Background of Invention

Ultraviolet-sensitive ink is widely used in the printing industry. One reason ultraviolet- sensitive ink is used is that it can be quickly cured by being irradiated by ultraviolet light, the irradiation accomplished by directing a light beam containing high proportions of ultraviolet light at the printed substrate. The cured UV-sensitive ink then does not smear and is not deposited on other surfaces as readily. Lamps used to generate light for this purpose also generate considerable amounts of heat. This heat is usually of little or no consequence when a printing press is operating because the light and heat are directed toward the substrate to cure the UV-sensitive ink. The substrate is also in motion during the printing process. However, if the heat and light generated by the lamp is directed at a nonmoving substrate for a sufficient period of time, the substrate is damaged, often to the point of ignition. Additionally, other nonmoving components of the printing press may be damaged by the high amount of heat generated from the lamps. When the printing press must be halted, for example to clear obstructions or replenish ink supplies, the light generated by the lamp must be prevented from impinging the substrate. One way to prevent irradiating nonmoving substrate is to power down the lamp. However, considerable time is necessary for the lamp to generate sufficient irradiation to cure the ultraviolet-sensitive ink when power is then restored. Consequently, preventing irradiation from impinging nonmoving substrate when a printing press is halted has been accomplished by housing the lamp in a structure having shutters. These shutters can then be opened to allow irradiation or closed to prevent radiation from leaving the structure.

As stated above, intense heat is generated by the UV lamp during operation. These high- energy lamps require high-voltage and fairly high current, some requiring 3000 volts and 17

amps. These high-energy lamps may generate temperatures of 1000 degrees Fahrenheit or more during operation. Consequently, the structures housing these high-energy lamps are subjected to periods of extremely high temperatures. These high temperatures inescapably expand and warp metal components present in the structures. One consequence of this expansion and warpage is failure of the structures to properly operate. Consequently, cooling these structures has been an urgent need and has presented an ongoing problem to the printing industry. There is then a need for a UV module with an efficient cooling capability. There is a particular need for a UV module having shutters with enhanced cooling capability.

Summary of the Invention

Accordingly, there is provided a shutter for a UV module, comprising a plurality of fins extending into a coolant passageway, the passageway conveying a coolant flow, e.g., a flow of liquid such as water or a water-polyethylene glycol solution. Heat from the UV module is transferred to the fins, then to the coolant flow and away from the shutter extrusion. There is also provided a UV module, the UV module including a pair of rotatable shutters, a pair of end caps, and a UV lamp.
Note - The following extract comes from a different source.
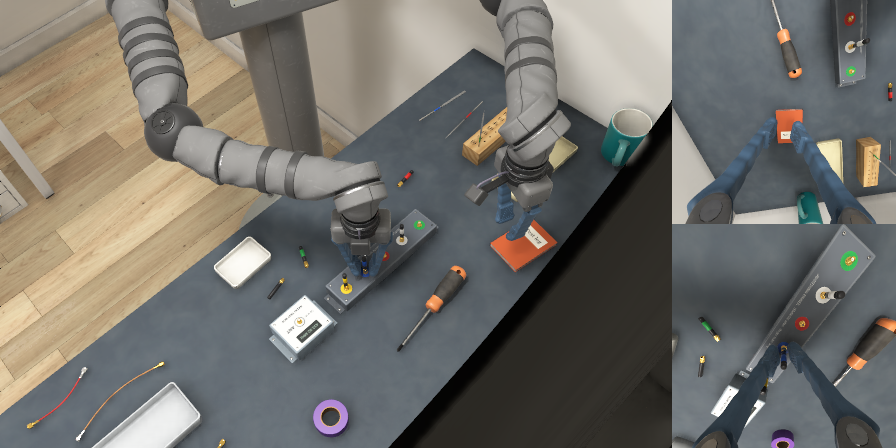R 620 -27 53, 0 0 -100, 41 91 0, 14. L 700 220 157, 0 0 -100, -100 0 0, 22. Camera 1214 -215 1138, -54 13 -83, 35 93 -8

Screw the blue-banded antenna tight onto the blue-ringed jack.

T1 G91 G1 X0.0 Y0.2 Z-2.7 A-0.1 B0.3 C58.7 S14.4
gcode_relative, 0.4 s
Each of the shutters may define at least one coolant passageway, a plurality of fins extending into the passageway from a fin base, the fin base including an interior shutter surface, Each of the end caps may be attached to each of the shutters. The UV lamp may be disposed between the shutters. Heat generated from the UV lamp and directed at the shutter interior surface is at least partially conducted from the fin base to the coolant passageway through the plurality of fins.

Methods of making and of using the UV module and/or UV shutter are also provided.

One feature of the improved shutter of this invention is an enlarged overall cross- sectional area and volume of the coolant passageway present in some embodiments of this invention. An advantage of this feature is that the enlarged coolant passageway provides a consequent improvement in overall heat removal capacity of the shutter of this invention.

Another feature of the improved shutter of this invention is that a more direct heat flow path into the coolant is provided for certain embodiments of this invention. An advantage of this feature is that the more direct heat flow path provides for better heat distribution, transfer, and temperature reduction at many of, or all, extrusion locations.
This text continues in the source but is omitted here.